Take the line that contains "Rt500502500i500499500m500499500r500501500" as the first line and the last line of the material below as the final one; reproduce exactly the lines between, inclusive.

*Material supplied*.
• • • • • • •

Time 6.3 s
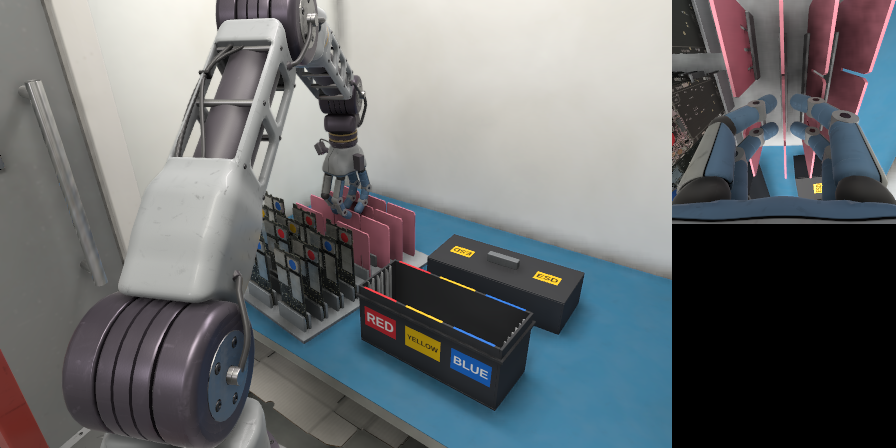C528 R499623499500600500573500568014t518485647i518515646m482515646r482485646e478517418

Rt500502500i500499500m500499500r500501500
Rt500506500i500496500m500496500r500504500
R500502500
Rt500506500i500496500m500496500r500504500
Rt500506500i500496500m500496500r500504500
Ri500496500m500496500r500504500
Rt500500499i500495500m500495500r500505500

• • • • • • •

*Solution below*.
Rt500502500i500499500m500499500r500501500
Rt500506500i500496500m500496500r500504500
R500502500
Rt500506500i500496500m500496500r500504500
Rt500506500i500496500m500496500r500504500
Ri500496500m500496500r500504500
Rt500500499i500495500m500495500r500505500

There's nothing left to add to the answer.